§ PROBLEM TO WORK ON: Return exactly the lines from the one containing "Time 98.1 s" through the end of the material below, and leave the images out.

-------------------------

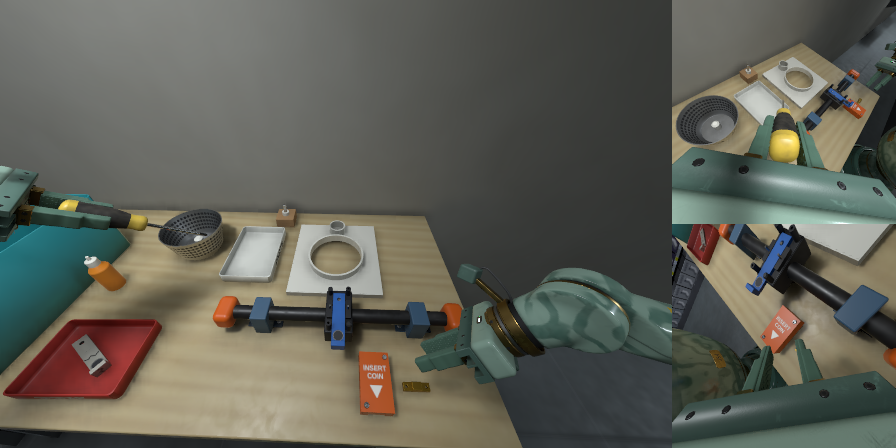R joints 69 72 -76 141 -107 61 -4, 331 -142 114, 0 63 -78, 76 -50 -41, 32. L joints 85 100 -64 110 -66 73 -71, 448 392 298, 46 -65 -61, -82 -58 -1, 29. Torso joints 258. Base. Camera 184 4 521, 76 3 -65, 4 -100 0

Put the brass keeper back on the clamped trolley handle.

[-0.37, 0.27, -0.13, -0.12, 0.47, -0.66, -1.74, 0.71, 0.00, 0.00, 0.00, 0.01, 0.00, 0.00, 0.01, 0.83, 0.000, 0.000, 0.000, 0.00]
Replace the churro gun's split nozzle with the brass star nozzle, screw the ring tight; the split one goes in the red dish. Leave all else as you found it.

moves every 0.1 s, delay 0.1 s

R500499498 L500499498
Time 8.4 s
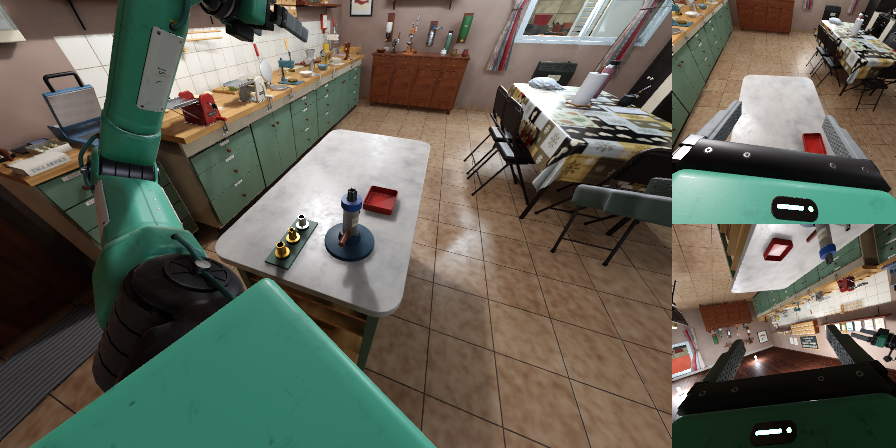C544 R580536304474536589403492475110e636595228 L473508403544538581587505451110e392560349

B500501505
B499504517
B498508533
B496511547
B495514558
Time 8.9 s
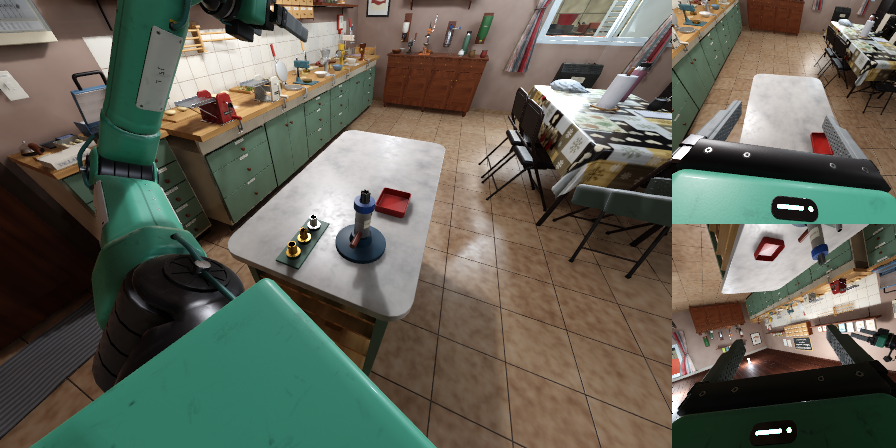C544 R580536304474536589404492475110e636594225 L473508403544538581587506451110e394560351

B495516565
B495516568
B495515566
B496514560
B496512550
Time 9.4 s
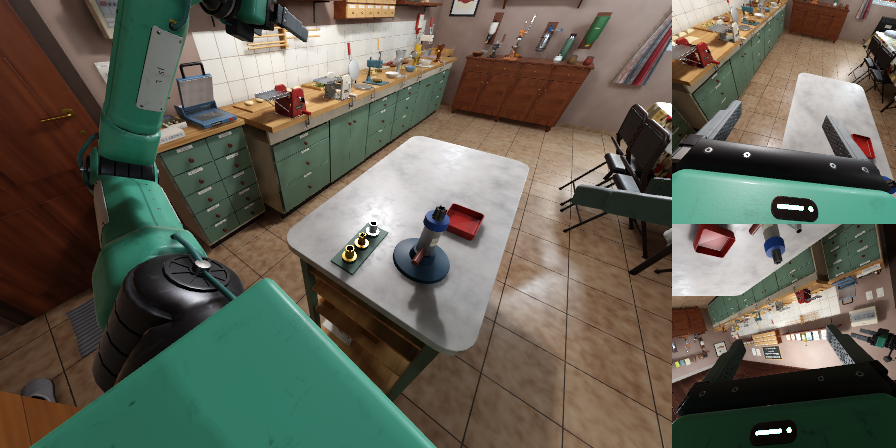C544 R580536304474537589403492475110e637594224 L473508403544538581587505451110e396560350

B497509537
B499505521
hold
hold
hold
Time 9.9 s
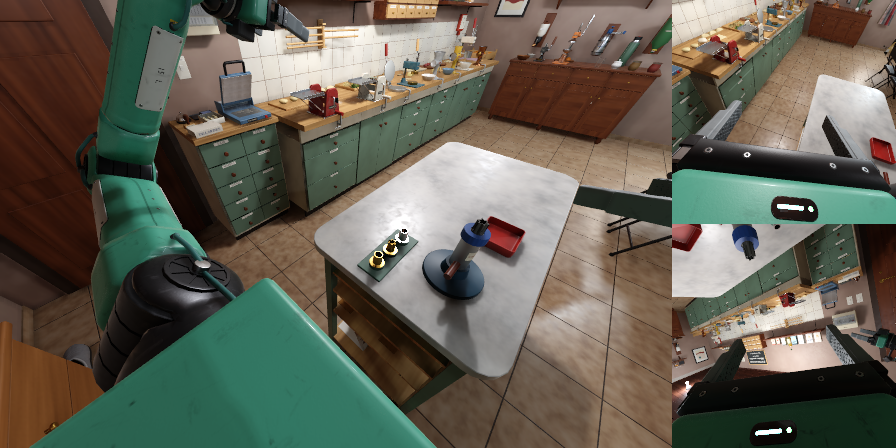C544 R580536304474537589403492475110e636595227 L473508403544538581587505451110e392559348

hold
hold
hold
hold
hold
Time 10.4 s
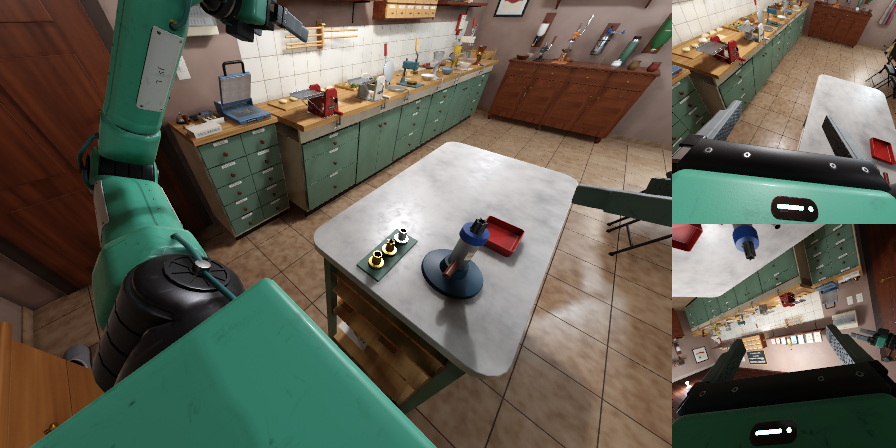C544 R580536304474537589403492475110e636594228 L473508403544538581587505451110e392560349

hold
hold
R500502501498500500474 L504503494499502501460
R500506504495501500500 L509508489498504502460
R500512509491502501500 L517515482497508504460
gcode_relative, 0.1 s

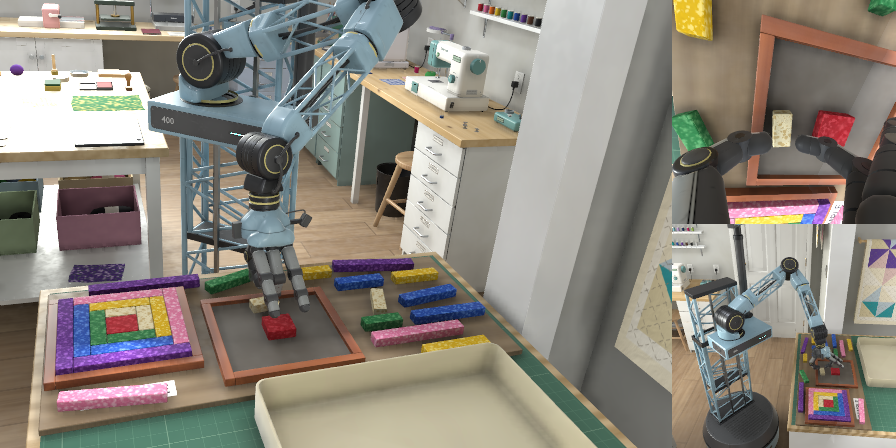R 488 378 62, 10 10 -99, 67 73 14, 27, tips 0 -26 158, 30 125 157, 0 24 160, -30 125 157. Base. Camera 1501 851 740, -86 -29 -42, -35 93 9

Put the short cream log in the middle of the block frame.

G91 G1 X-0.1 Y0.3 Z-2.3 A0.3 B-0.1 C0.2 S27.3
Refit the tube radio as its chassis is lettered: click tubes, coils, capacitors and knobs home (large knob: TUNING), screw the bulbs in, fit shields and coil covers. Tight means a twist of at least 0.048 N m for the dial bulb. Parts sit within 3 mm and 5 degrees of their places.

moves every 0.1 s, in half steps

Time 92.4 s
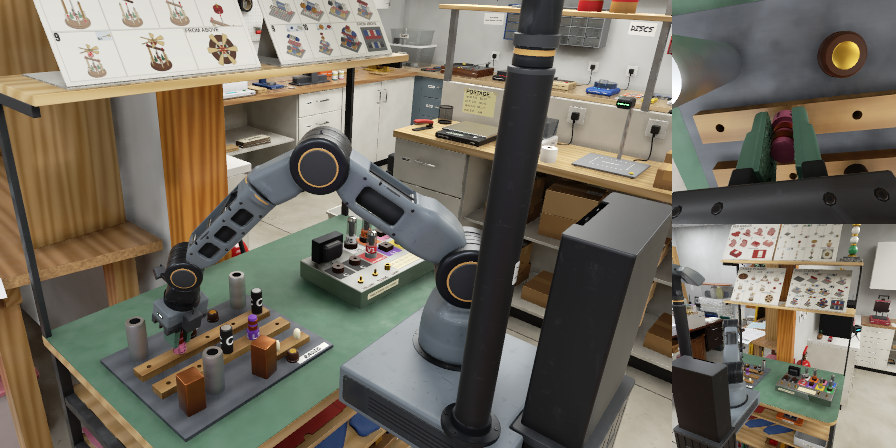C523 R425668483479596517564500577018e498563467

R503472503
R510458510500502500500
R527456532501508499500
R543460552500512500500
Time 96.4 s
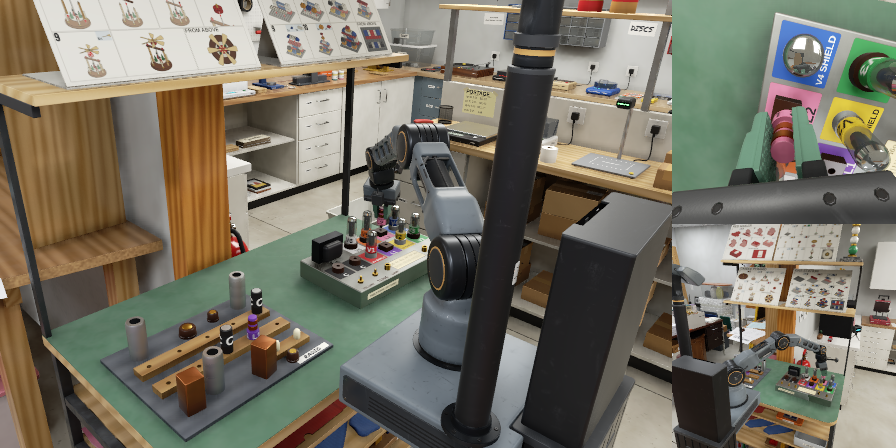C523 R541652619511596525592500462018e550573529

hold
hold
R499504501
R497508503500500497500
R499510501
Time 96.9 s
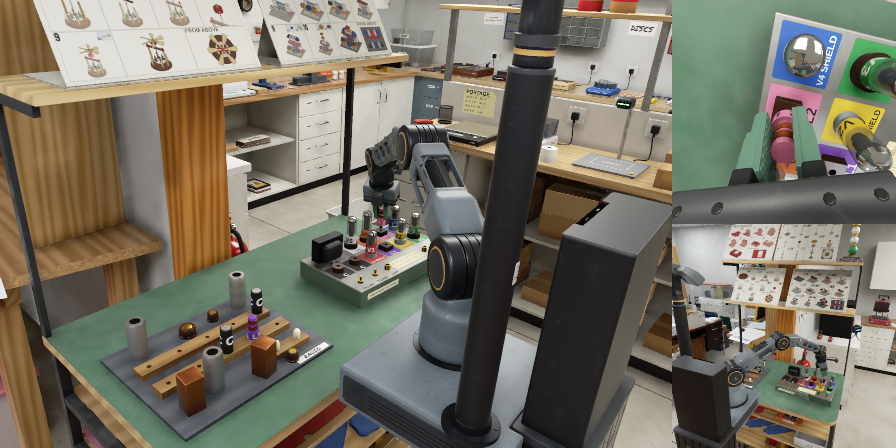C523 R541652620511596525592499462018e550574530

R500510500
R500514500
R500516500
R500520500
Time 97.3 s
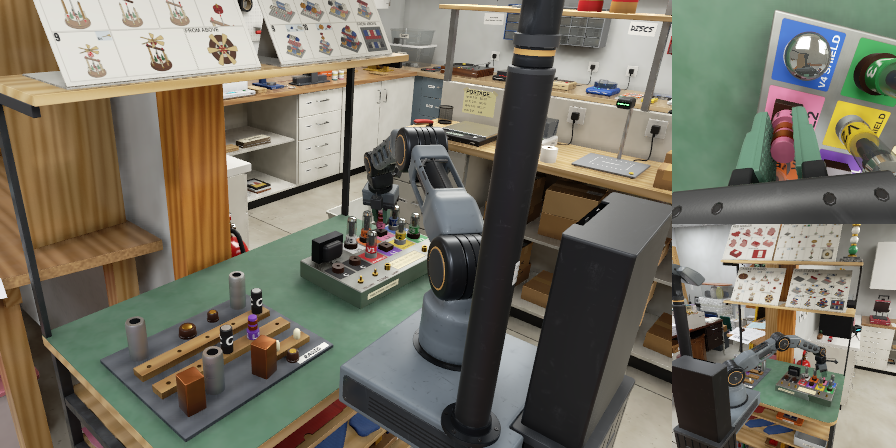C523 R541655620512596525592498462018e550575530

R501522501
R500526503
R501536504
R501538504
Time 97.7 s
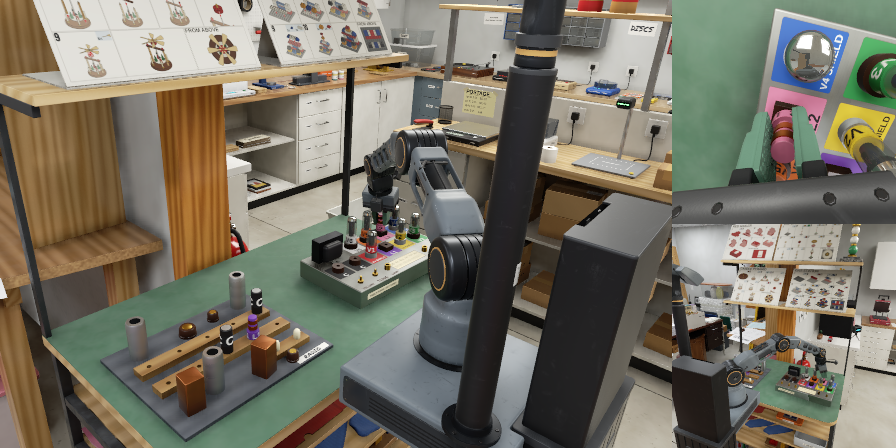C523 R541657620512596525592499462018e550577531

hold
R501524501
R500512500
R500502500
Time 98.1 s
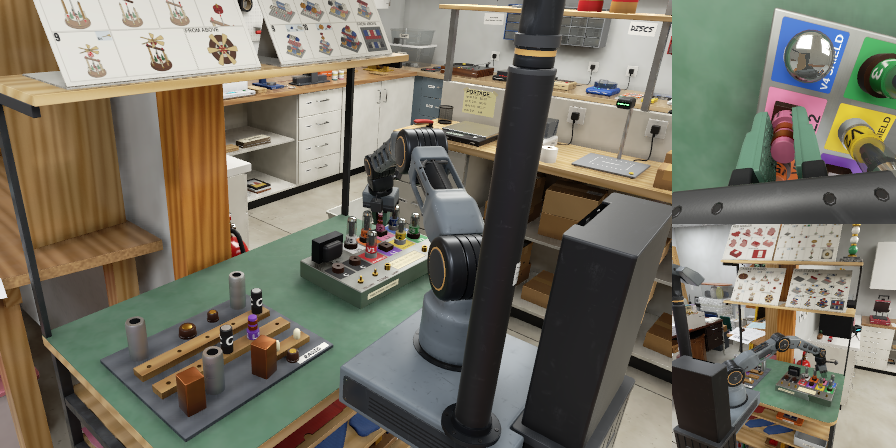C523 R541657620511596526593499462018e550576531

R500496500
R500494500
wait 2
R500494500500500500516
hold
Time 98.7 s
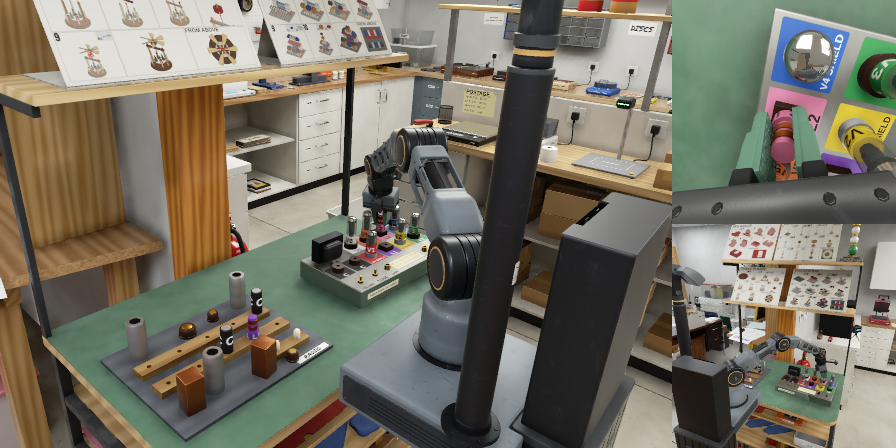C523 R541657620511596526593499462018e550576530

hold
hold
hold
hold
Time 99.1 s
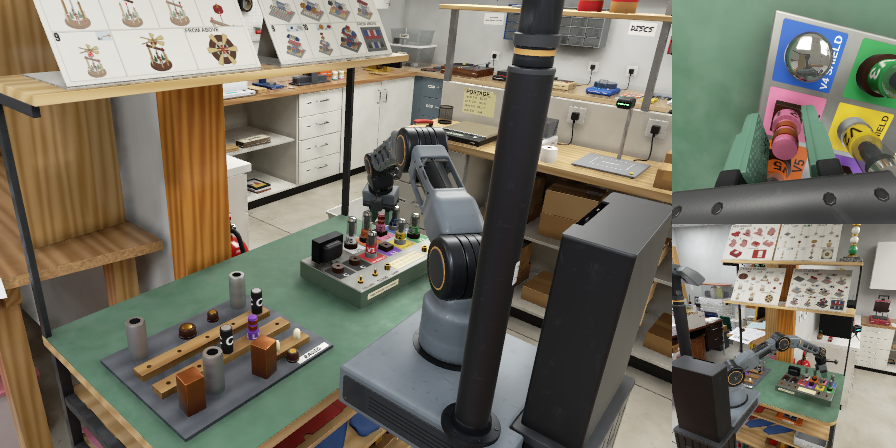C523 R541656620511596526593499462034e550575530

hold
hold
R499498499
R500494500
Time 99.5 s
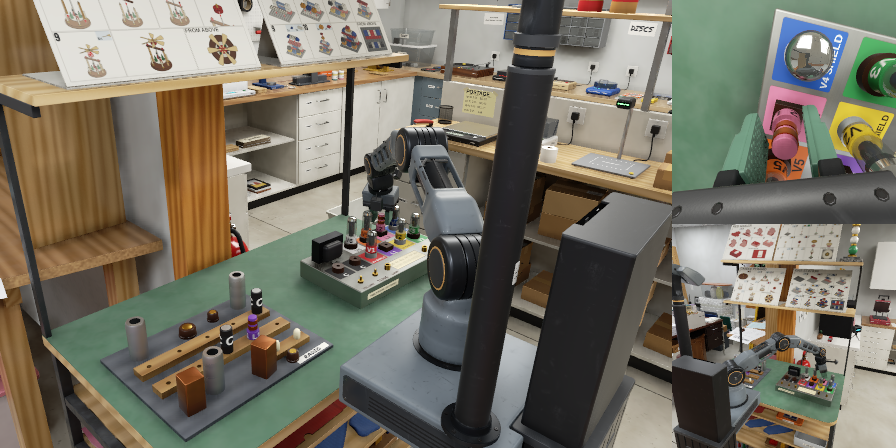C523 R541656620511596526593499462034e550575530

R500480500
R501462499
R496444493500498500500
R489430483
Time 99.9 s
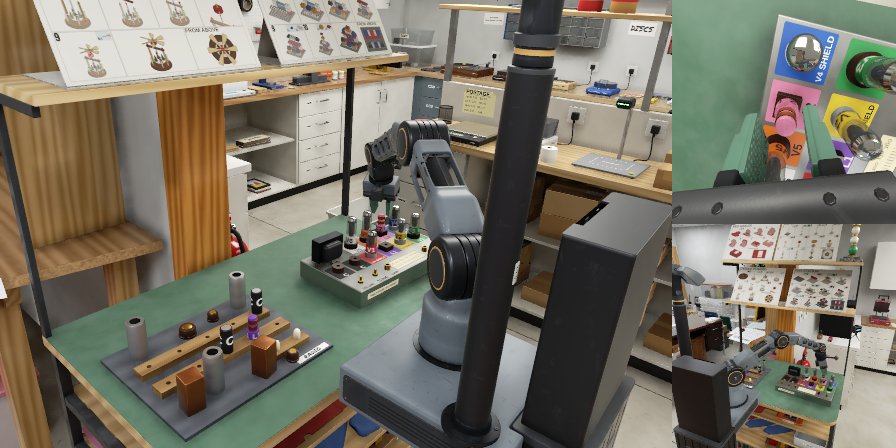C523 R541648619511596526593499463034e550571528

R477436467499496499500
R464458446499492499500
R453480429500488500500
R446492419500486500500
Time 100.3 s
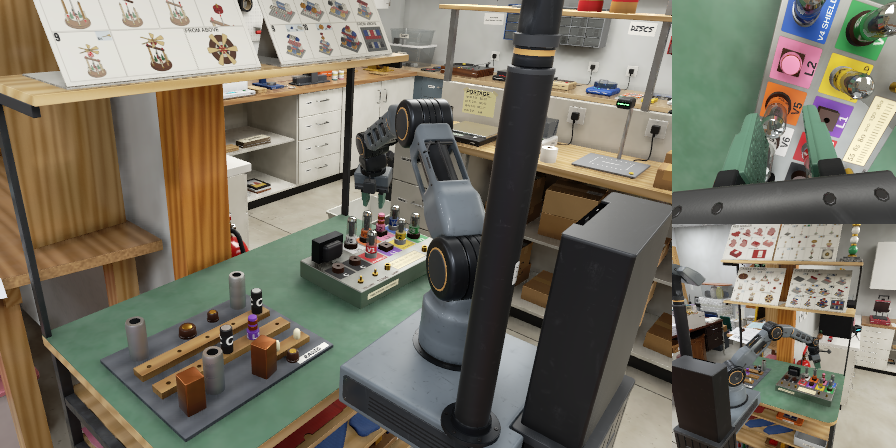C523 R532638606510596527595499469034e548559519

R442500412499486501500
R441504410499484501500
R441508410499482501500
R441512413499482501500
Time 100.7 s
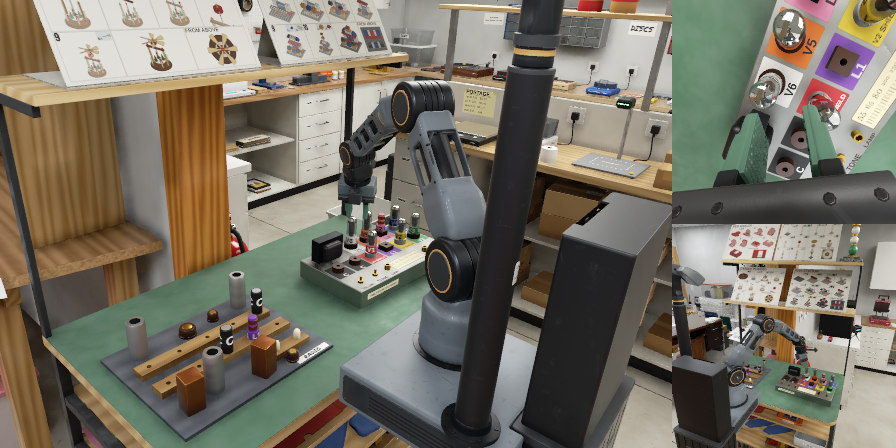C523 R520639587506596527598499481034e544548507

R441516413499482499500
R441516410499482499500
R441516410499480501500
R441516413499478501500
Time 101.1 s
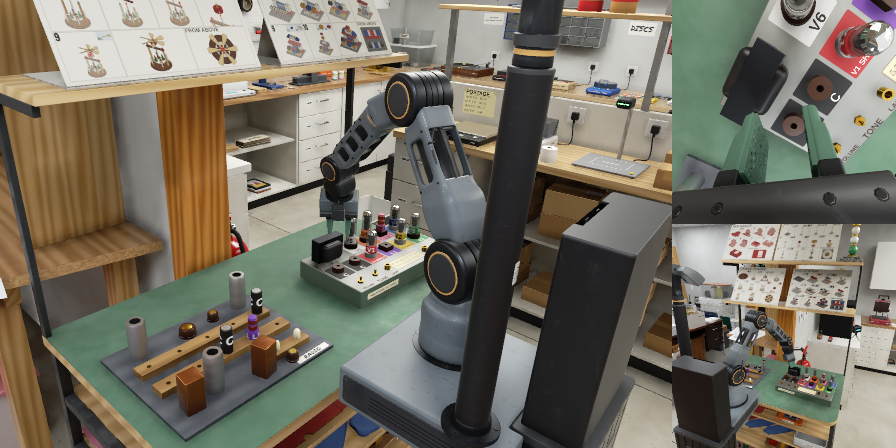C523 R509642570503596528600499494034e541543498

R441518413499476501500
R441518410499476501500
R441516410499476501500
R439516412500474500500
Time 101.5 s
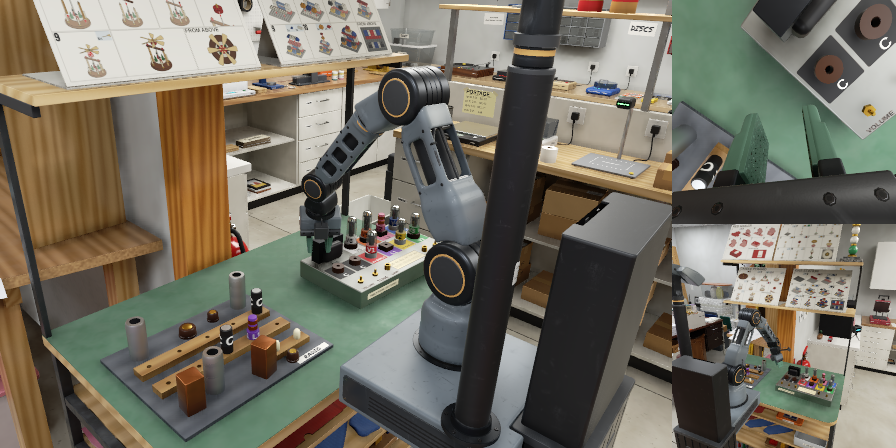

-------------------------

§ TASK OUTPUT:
Time 98.1 s
C523 R541657620511596526593499462018e550576531

R500496500
R500494500
wait 2
R500494500500500500516
hold
Time 98.7 s
C523 R541657620511596526593499462018e550576530

hold
hold
hold
hold
Time 99.1 s
C523 R541656620511596526593499462034e550575530

hold
hold
R499498499
R500494500
Time 99.5 s
C523 R541656620511596526593499462034e550575530

R500480500
R501462499
R496444493500498500500
R489430483
Time 99.9 s
C523 R541648619511596526593499463034e550571528

R477436467499496499500
R464458446499492499500
R453480429500488500500
R446492419500486500500
Time 100.3 s
C523 R532638606510596527595499469034e548559519

R442500412499486501500
R441504410499484501500
R441508410499482501500
R441512413499482501500
Time 100.7 s
C523 R520639587506596527598499481034e544548507

R441516413499482499500
R441516410499482499500
R441516410499480501500
R441516413499478501500
Time 101.1 s
C523 R509642570503596528600499494034e541543498

R441518413499476501500
R441518410499476501500
R441516410499476501500
R439516412500474500500
Time 101.5 s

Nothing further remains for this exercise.